- The Washington Times - Thursday, October 3, 2002

Let there be no doubt that, if President Bush's proposal to create a new Department of Homeland Security goes down to defeat in the coming days, responsibility will lie with Senate Democrats led by Majority Leader Tom Daschle and Sen. Joseph Lieberman. On Tuesday, Mr. Daschle, speaking at a press conference with Mr. Lieberman by his side, tried to portray Republicans as obstructionists by blaming them for the fact that no bill has been passed, even though the measure has been debated on the Senate floor for close to a month.
Never mind the fact that, for weeks, the chairman of the Senate Appropriations Committee, Sen. Robert Byrd, West Virginia Democrat a staunch opponent of any new Homeland Security Department has been conducting his own filibuster of the homeland security bill (perhaps that may have something to do with the fact that none of the 13 appropriations bills Congress was supposed to have passed by Oct. 1 has reached the president's desk). Messrs. Daschle and Lieberman suggest that the Republicans are to blame because on five occasions they have voted against versions of the homeland security legislation being backed by Senate Democrats and federal employee unions.
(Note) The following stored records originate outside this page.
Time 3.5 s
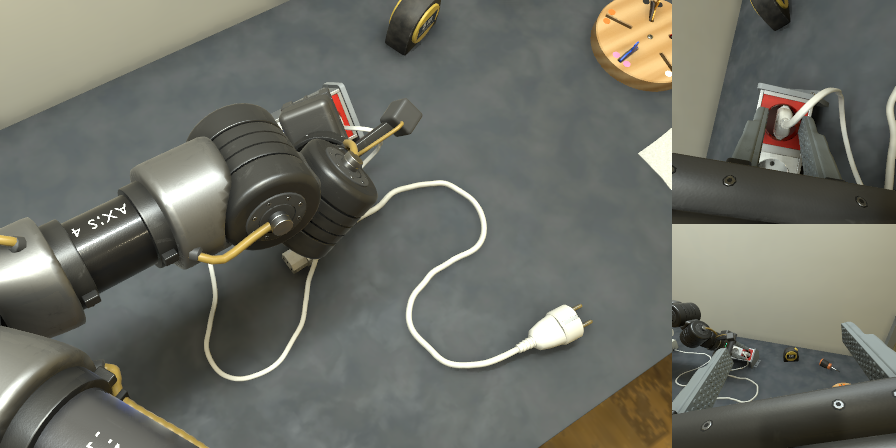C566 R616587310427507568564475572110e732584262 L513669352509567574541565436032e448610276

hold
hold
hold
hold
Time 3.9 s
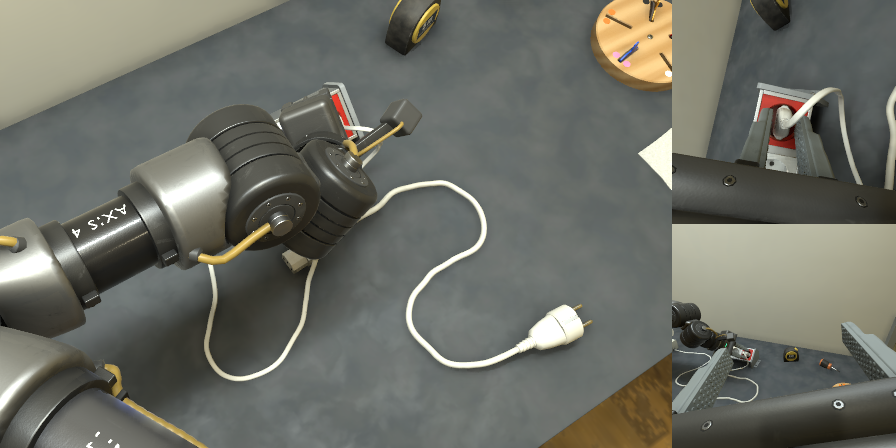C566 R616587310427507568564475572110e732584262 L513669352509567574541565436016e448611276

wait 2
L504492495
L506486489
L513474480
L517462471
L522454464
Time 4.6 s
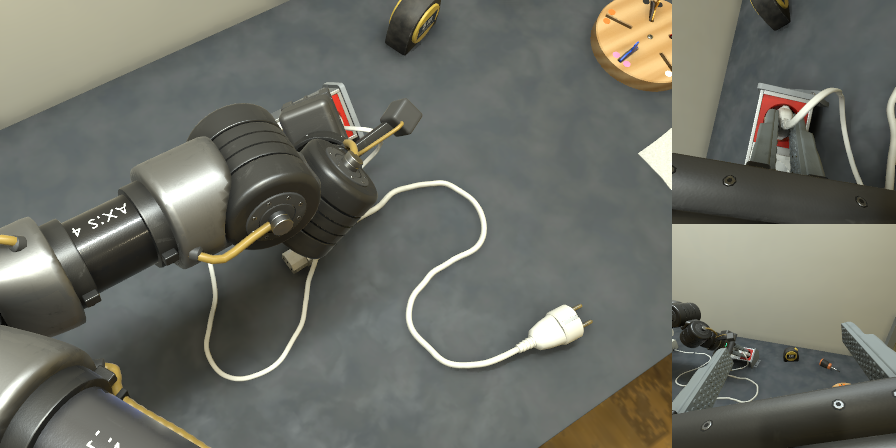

The substance of the disagreement remains the same: Mr. Daschle's Democrats and their allies in organized labor want to strip Mr. Bush of authority, held by every president since Jimmy Carter, to exempt employees in the new department from union control if the president concludes that such control would interfere with their "primary function of intelligence, counterintelligence or national security work." By contrast, Republicans led by retiring Sens. Phil Gramm and Fred Thompson, together with Democratic Sen. Zell Miller, have fought tenaciously to ensure that the president retain the authority to manage this critical security-related department in the event of a terrorism-related emergency.
At present, Mr. Bush and the overwhelming majority of Senate Republicans (virtually everyone except Sen. Lincoln Chafee) are supporting a compromise homeland security proposal advocated by Messrs. Gramm and Miller, while Mr. Daschle's Democrats are lining up behind a non-compromise compromise pushed by Sens. John Breaux and Ben Nelson. The Breaux-Nelson measure would strip Mr. Bush of final authority over the new department. In order to ensure that the union-backed Breaux-Nelson measure passes, the Democrats are insisting that it get voted on before the Gramm-Miller proposal effectively denying Mr. Bush a straight up-or-down vote on his bill.
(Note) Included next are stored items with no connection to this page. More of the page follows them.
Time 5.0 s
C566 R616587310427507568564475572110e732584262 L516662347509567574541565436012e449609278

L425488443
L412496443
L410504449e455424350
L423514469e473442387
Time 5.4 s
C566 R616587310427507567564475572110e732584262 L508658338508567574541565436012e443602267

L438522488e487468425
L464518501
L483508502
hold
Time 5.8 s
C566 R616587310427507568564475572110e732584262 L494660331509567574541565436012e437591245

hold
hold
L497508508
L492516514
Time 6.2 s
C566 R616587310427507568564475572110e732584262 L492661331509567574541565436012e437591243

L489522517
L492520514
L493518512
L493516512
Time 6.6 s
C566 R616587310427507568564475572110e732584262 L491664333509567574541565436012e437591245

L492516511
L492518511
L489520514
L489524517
By doing so, they would effectively ensure that big federal employee labor unions prevail. They would, in effect, make slow-moving, bureaucratic labor boards like the Federal Labor Relations Authority, instead of the president of the United States, the final decision-makers when it comes to staffing and employment-related decisions. The political advantage, from Mr. Daschle's perspective, is that this course of action would enable embattled Democratic Senate incumbents like Max Cleland, Paul Wellstone and Jean Carnahan to claim that they supported the president on homeland security, while forcing the Republicans to choose between acquiescing to a bad bill or being labeled obstructionists.
In short, Mr. Daschle and his minions have cynically decided to put partisan political advantage for the Democratic Party and federal employee unions ahead of what should be one of their top national security priorities: sending the president a reasonable homeland security bill he can sign.